Apoptosis may play a major role in CD4 cell demise, though it remains unclear
whether HCV coinfection has any effect on CD4 cell apoptosis.
The investigators
studied 50 HIV monoinfected, 10 HCV monoinfected, and 39 HIV-HCV coinfected patients,
plus 12 healthy control subjects with neither virus. With regard to treatment,
25 HIV monoinfected and 14 coinfected patients were antiretroviral-naive or off
treatment for at least a year; 25 in each group were on suppressive HAART with
HIV viral load below 50 copies/mL. None of the patients with HCV had received
interferon-based therapy for at least a year.
Results
As expected, antiretroviral-naive HIV positive patients displayed significantly
higher rates of CD4 cell apoptosis (4%) compared with healthy control subjects
(1%) or HCV monoinfected individuals (1%).

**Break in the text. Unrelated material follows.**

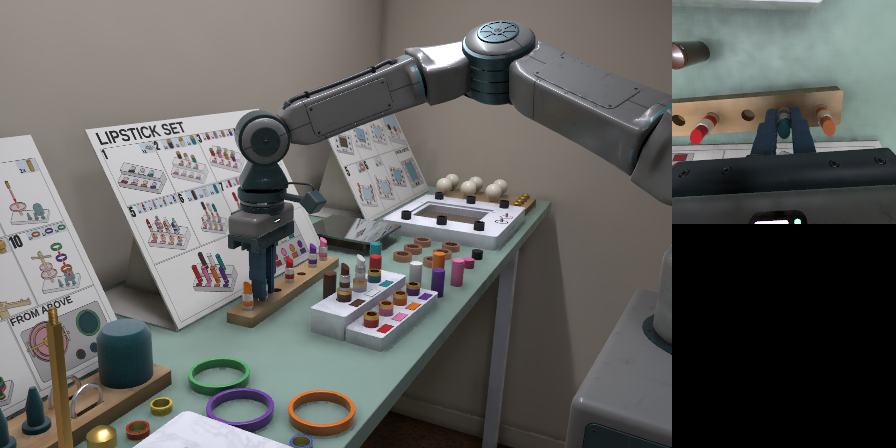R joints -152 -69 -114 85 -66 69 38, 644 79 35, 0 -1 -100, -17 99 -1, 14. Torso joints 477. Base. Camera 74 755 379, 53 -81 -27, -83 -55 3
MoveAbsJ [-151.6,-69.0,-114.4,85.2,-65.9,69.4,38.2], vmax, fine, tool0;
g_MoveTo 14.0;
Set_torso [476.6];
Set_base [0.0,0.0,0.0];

The apoptosis rate was significantly increased in HIV-HCV coinfected treatment-naive
patients (6 %) compared with both HIV monoinfected patients and uninfected control
subjects.
Effective HAART was associated with a reduction of CD4 cell apoptosis, 2% in both
HIV monoinfected and HIV-HCV coinfected patients.
However, apoptosis rates still remained elevated relative to healthy uninfected
subjects.
"Our
results demonstrate increased rates of apoptosis in HIV monoinfection, which are
even higher in HCV-HIV coinfection," the researchers concluded. "These
findings imply enhanced apoptosis to be involved in loss of CD4 T-cells during
HIV infection and suggest that increased apoptosis could be relevant regarding
accelerated progression of HIV in hepatitis C coinfected patients.